Stereotactic neurosurgeries require submillimeter precision due to the potential neurological risks involved. While robotic assistance provides the accuracy necessary for procedures such as deep brain stimulation or stereoelectroencephalography, current medical robots remain limited to one-dimensional trajectories, restricting their ability to avoid critical brain regions. To overcome this limitation, Robeauté is developing a microrobot capable of autonomous three-dimensional neuronavigation. This microrobot is integrated within a dedicated localization workflow. Its real-time three-dimensional position is obtained through a ultrasound tracking system, while pre-operative CT and MRI provide cranial geometry and detailed neuroanatomy. Because non-linear MRI distortions are non-negligible at the microrobot scale, the MRI volume is non-rigidly registered to the CT, used as a distortion-free reference. Precise implant localization, based on the centers of emission of the ultrasound emitters, embeds the tracking coordinate system into the CT frame with submillimetric uncertainty to maintain stereotactic safety margins. Furthermore, a voxel-wise registration error estimation (REE) method is required, targeting accuracy below 25%.

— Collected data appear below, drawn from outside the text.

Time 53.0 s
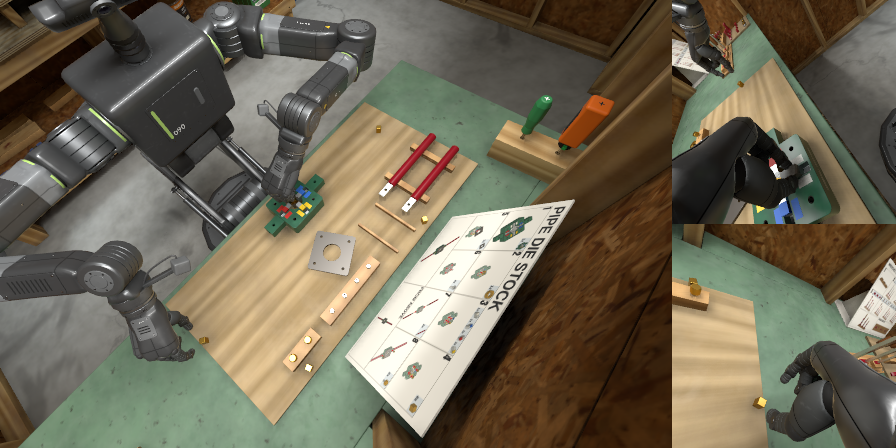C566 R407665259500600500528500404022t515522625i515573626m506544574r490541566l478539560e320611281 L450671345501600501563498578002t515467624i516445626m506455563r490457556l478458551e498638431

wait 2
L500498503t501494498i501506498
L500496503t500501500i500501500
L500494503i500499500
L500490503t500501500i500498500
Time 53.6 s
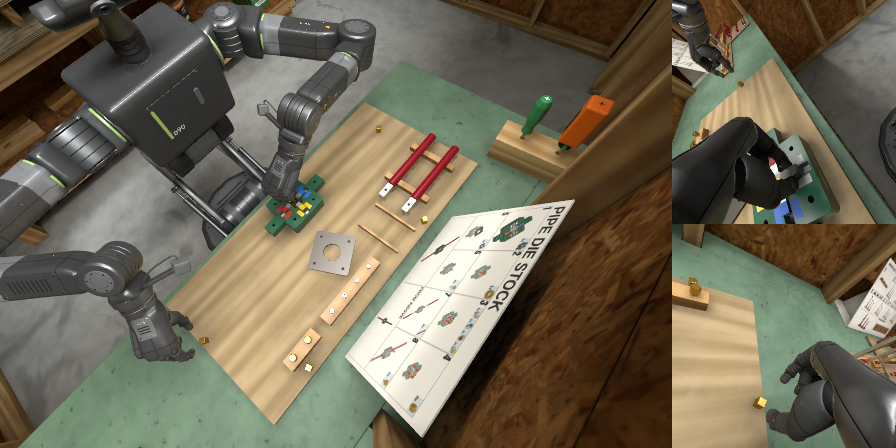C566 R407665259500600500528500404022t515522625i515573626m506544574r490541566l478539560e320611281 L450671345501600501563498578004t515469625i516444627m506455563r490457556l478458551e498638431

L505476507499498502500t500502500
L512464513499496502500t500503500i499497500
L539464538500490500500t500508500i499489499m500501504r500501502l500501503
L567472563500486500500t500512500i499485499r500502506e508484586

Since existing techniques do not meet these precision, modality, and resolution requirements, we developed manual and semi-automatic baseline methods to measure registration error and implant localization in preclinical tests. Building upon these foundations, a two-step REE framework was introduced: first, a regression U-Net trained with synthetic B-spline deformations predicts voxel-wise registration error for mono-modal alignment; second, a generative model synthesizes a pseudo-CT from MRI, enabling voxel-level REE between pseudo-CT and real CT volumes, thereby extending the method to multi-modal registration. This pipeline produces voxel-wise non-linear error maps with a mean relative error below 10% for CT/MRI alignment.
For implant localization, an automatic detection strategy using a YOLO-based network, trained on preclinical data, reconstructs transducer emission centers in 3D with an absolute error below 1 mm. Future work aims to improve the robustness of the multi-modal model and extend detection to volumetric networks for clinical translation.